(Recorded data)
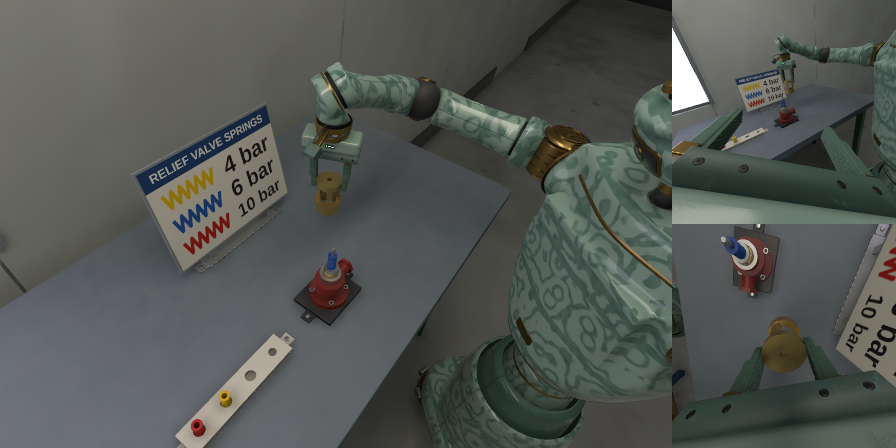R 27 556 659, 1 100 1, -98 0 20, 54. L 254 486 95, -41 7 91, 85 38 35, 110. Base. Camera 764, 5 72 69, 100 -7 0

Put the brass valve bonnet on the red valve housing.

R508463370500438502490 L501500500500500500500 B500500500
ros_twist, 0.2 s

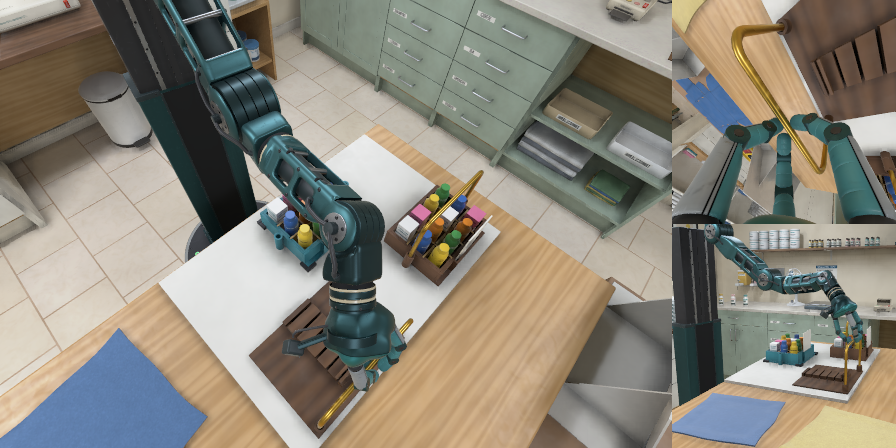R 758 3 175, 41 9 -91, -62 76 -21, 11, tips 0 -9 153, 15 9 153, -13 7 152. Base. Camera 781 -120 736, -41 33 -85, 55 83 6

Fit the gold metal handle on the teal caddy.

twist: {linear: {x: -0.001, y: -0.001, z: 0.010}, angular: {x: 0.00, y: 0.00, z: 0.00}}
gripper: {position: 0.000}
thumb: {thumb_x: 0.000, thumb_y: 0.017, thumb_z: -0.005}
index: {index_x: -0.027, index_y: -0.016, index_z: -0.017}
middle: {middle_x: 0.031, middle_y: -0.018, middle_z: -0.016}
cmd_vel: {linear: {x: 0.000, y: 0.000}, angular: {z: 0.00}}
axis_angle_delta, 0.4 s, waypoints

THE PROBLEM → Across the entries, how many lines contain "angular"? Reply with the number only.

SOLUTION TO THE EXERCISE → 2